In the late 1990s, a professor of cognitive science at the Massachusetts Institute of Technology named Joshua Tenenbaum began a large-scale examination of the casual ways that people make everyday predictions. There are dozens of questions each of us confront on a daily basis that can be answered only with some amount of forecasting. When we estimate how long a meeting will last, for instance, or envision two driving routes and guess at which one will have less traffic, or predict whether our families will have more fun at the beach or at Disneyland, we’re making forecasts that assign likelihoods to various outcomes. We may not realize it, but we’re thinking probabilistically. How, Tenenbaum wondered, do our brains do that?
Tenenbaum’s specialty was computational cognition—in particular, the similarities in how computers and humans process information. A computer is an inherently deterministic machine. It can predict if your family will prefer the beach or Disneyland only if you give it a specific formula for comparing the merits of beach fun versus amusement parks. Humans, on the other hand, can make such decisions even if we’ve never visited the seaside or Magic Kingdom before. Our brains can infer from past experiences that, because the kids always complain when we go camping and love watching cartoons, everyone will probably have more fun with Mickey and Goofy.
“How do our minds get so much from so little?” Tenenbaum wrote in a paper published in the journal Science in 2011. “Any parent knows, and scientists have confirmed, that typical 2-year-olds can learn how to use a new word such as ‘horse’ or ‘hairbrush’ from seeing just a few examples.” To a two-year-old, horses and hairbrushes have a great deal in common. The words sound similar. In pictures, they both have long bodies with a series of straight lines—in one case legs, in the other bristles—extruding outward. They come in a range of colors. And yet, though a child might have seen only one picture of a horse and used only one hairbrush, she can quickly learn the difference between those words.
A computer, on the other hand, needs explicit instructions to learn when to use “horse” versus “hairbrush.” It needs software that specifies that four legs increases the odds of horsiness, while one hundred bristles increases the probability of a hairbrush. A child can make such calculations before she can form sentences. “Viewed as a computation on sensory input data, this is a remarkable feat,” Tenenbaum wrote. “How does a child grasp the boundaries of these subsets from seeing just one or a few examples of each?”
In other words, why are we so good at forecasting certain kinds of things—and thus, making decisions—when we have so little exposure to all the possible odds?

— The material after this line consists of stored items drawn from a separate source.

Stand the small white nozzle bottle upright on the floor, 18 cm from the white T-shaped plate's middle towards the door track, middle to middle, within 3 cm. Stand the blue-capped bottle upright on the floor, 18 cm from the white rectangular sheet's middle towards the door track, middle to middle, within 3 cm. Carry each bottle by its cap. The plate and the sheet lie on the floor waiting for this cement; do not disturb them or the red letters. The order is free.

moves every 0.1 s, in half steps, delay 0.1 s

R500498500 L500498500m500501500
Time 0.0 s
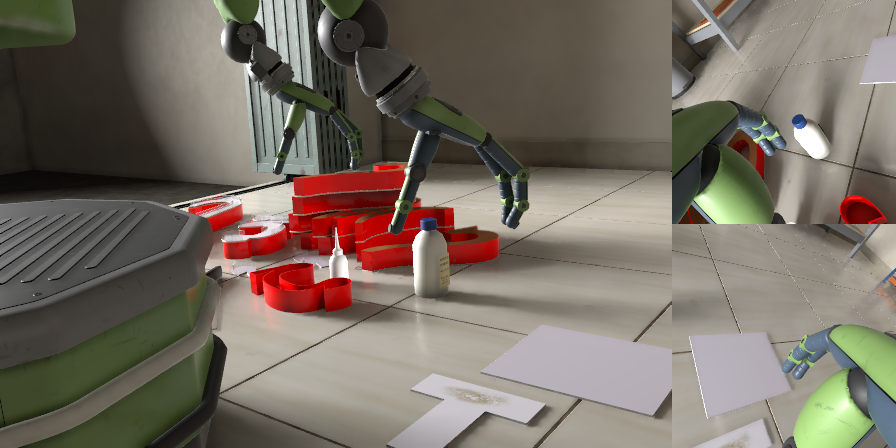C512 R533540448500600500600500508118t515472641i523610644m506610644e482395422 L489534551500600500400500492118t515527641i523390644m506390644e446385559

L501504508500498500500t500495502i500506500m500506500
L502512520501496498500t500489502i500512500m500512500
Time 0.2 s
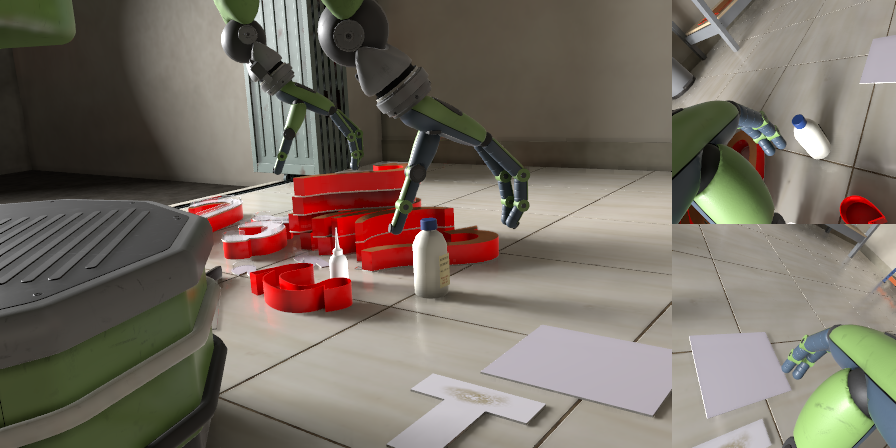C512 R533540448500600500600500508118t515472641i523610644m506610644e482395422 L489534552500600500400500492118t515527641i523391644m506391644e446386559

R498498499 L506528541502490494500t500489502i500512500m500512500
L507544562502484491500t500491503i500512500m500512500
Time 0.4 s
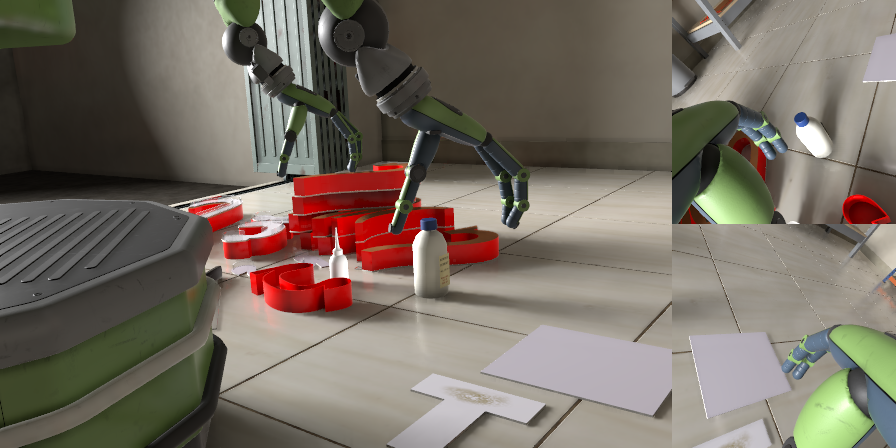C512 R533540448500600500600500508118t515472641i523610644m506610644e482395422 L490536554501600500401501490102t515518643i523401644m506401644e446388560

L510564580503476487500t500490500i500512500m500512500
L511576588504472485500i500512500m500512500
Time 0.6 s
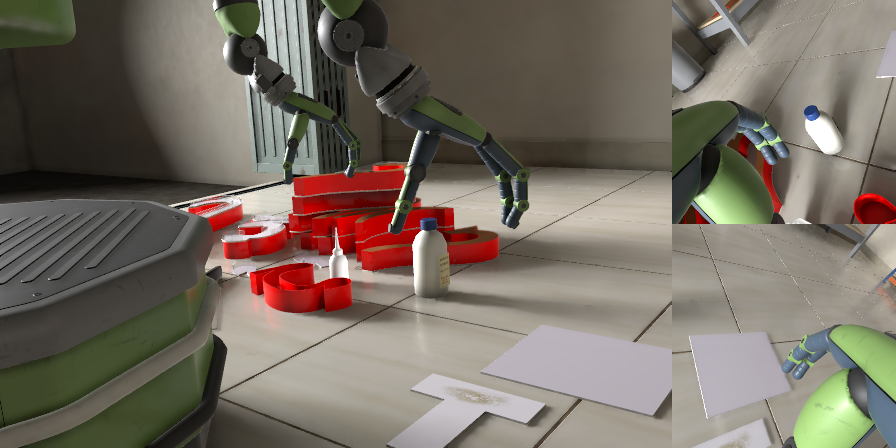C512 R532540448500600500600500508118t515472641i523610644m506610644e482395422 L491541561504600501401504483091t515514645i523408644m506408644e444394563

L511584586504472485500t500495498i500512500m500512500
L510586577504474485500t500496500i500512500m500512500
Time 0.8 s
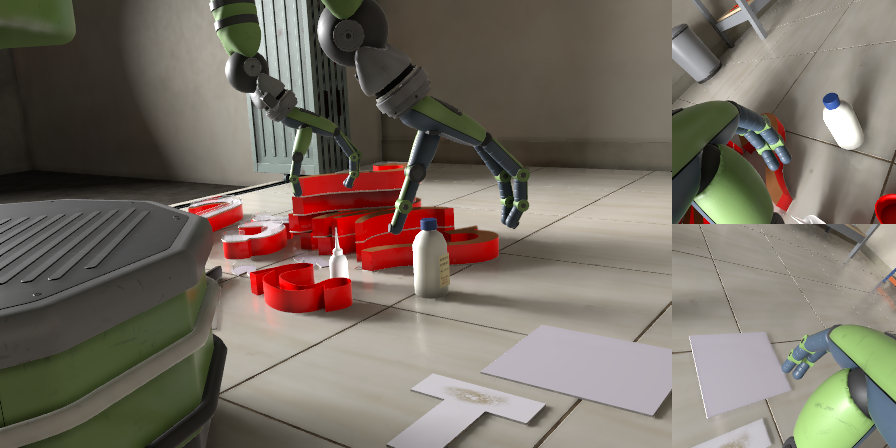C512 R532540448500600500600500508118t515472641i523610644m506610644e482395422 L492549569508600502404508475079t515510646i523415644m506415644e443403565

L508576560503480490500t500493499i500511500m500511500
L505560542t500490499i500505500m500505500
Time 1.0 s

In an attempt to answer this question, Tenenbaum and a colleague, Thomas Griffiths, devised an experiment. They scoured the Internet for data on different kinds of predictable events, such as how much money a movie will make at the box office, or how long the average person lives, or how long a cake needs to bake. They were interested in these events because if you were to graph multiple examples of each one, a distinct pattern would emerge. Box office totals, for instance, typically conform to a basic rule: There are a few blockbusters each year that make a huge amount of money, and lots of other films that never break even.
Within mathematics, this is known as a “power law distribution,” and when the revenues of all the movies released in a given year are graphed together, it looks like this:
Graphing other kinds of events results in different patterns. Take life spans. A person’s odds of dying in a specific year spike slightly at birth—because some infants perish soon after they arrive—but if a baby survives its first few years, it is likely to live decades longer. Then, starting at about age forty, our odds of dying start accelerating. By fifty, the likelihood of death jumps each year until it peaks at about eighty-two.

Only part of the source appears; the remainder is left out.